Repository files navigation

License: LGPL v3

Benchmarking repository of interpretable regional descriptors

Structure

R package for IRD methods (irdpackage/)

  • Contains the implementations of all IRD methods & Anchors
  • Incl. some documentations and tests
  • It also contains the credit data example (irdpackage/inst/examples)

Benchmark study

1) Data (data/)

  • Loads the required datasets from OpenML: https://www.openml.org/
  • Stores the datasets and the x_interest as lists in .rds files
  • Main functions: get_data.R

2) Models (models/)

  • Trains, tunes, and stores 4 models for each dataset: random forest, linear/logistic/multinomial model, neural network and hyperbox model
  • Performs nested resampling (5-fold CV for the inner and outer loop) for estimating the performance of each (tuned) model on each dataset
  • The neural network had to be saved differently due to keras (the autotuner could not be saved as usual; the models need to be stored as .hdf5 files)
  • Main functions: train_models.R, resample.R, get_resample_results.R

3) Evaluate Data using Model Info (dateval/)

  • Creates metainfos that is used as an input for the IRD methods and for the evaluation
  • For each model, dataset and x_interest the following is saved: (1) the largest, local box, (2) training data in the largest, local box, (3) sampled data in the largest local box, (4) connected, convex levelset L
  • Main functions: generate_dataeval.R

4) Interpretable Regional Descriptors (ird/)

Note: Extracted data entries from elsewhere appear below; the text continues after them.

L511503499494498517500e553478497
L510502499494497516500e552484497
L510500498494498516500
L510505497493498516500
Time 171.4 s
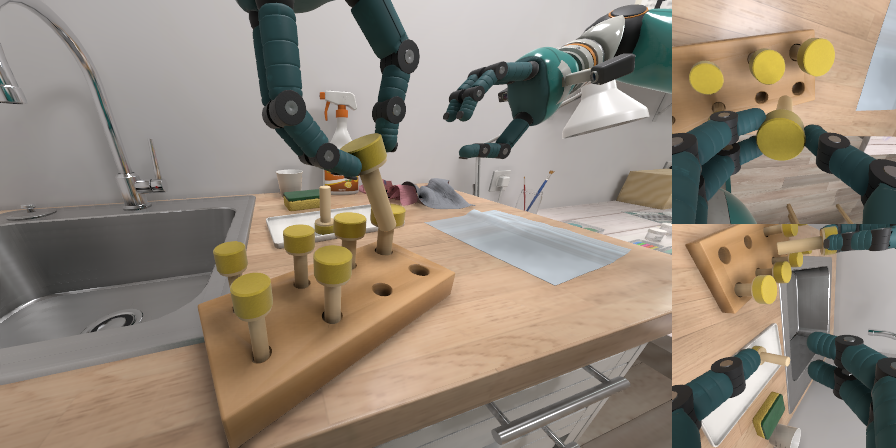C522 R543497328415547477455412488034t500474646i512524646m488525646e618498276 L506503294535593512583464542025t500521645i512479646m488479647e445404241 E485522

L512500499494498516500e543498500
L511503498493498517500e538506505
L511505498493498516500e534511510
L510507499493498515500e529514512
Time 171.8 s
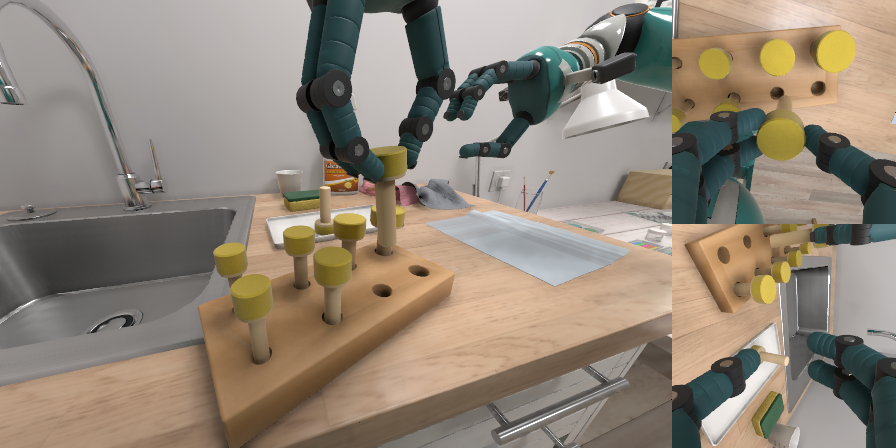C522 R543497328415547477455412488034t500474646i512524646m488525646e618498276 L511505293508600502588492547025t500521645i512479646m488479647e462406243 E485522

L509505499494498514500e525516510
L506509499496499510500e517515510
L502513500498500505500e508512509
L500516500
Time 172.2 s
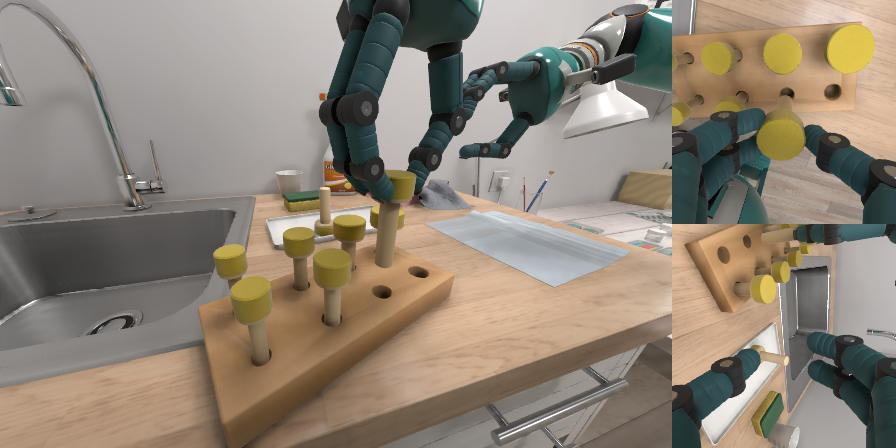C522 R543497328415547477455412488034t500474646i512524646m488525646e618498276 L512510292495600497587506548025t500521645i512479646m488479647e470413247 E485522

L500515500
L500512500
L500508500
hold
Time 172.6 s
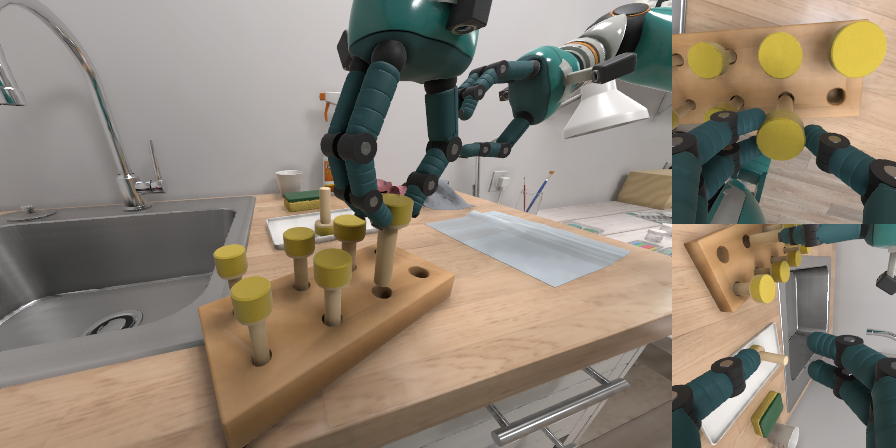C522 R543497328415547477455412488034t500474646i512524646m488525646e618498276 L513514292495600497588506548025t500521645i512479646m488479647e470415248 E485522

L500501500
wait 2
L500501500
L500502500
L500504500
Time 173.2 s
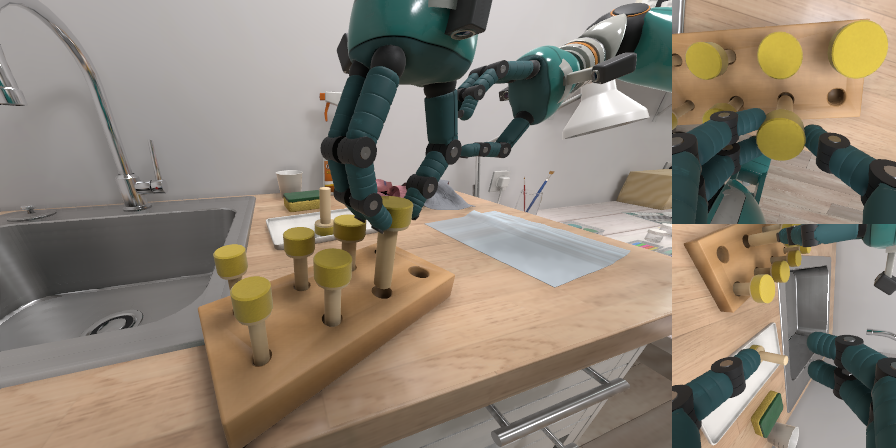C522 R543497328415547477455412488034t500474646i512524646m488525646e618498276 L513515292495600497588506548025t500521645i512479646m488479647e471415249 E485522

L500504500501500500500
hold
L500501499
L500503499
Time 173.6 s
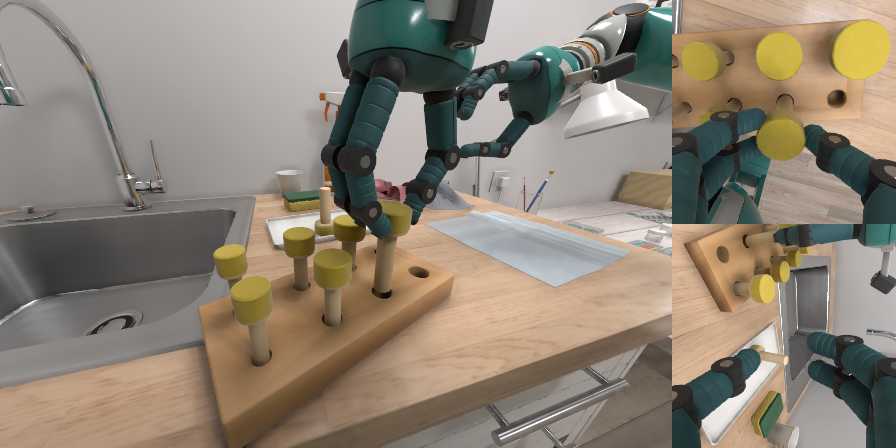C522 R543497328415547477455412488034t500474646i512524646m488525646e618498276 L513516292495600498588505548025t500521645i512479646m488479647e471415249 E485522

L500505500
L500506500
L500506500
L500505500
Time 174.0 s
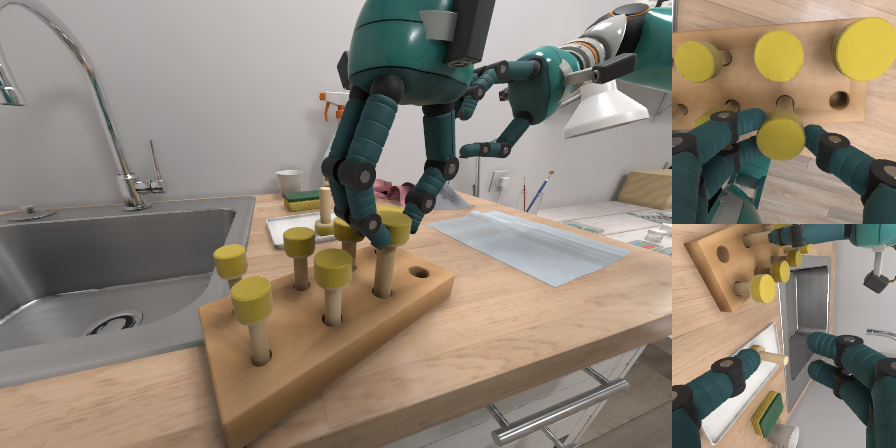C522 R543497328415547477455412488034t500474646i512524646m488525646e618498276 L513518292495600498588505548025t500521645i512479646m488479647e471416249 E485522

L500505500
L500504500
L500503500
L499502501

  • Runs the IRD methods for all datasets, models and x_interest, and stores the IRDs as RegDescMethods
  • Methods: MaxBox, PRIM, Anchors, MAIRE
  • Main functions: find_ird.R

5) Robustness (robustness/)

  • Evaluates the robustness of IRD methods by repeating the box building processes 5 times and computing the robustness measure which is saved in a sql_lite databsae (db_robustness_x.db)
  • Main functions: assess_robustness_x.R and db_setup_robustness.R

6) Evaluation (evaluation/)

6.1) DB setup
  • Reads in the RegDescMethod objects, evaluates the irds and stores them in a sql_lite database (db_evals.db)
  • Main functions: db_setup.R
6.2) Analysis
  • Creates box plots for comparing the irds of the different methods w.r.t to several evaluation measures
  • Creates tables for maximality and efficiency, as well as for statistical tests
  • All data are queried from the database db_evals.db
  • Main functions: analysis.R